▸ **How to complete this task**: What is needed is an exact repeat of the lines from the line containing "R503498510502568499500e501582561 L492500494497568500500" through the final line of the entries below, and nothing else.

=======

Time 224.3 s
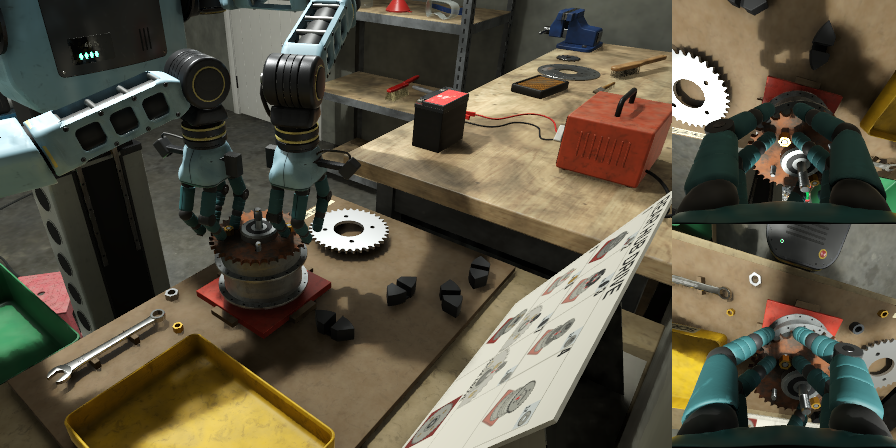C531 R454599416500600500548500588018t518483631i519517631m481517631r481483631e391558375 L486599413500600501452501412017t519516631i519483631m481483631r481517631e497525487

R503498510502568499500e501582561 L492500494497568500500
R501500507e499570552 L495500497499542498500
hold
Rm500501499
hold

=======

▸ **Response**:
R503498510502568499500e501582561 L492500494497568500500
R501500507e499570552 L495500497499542498500
hold
Rm500501499
hold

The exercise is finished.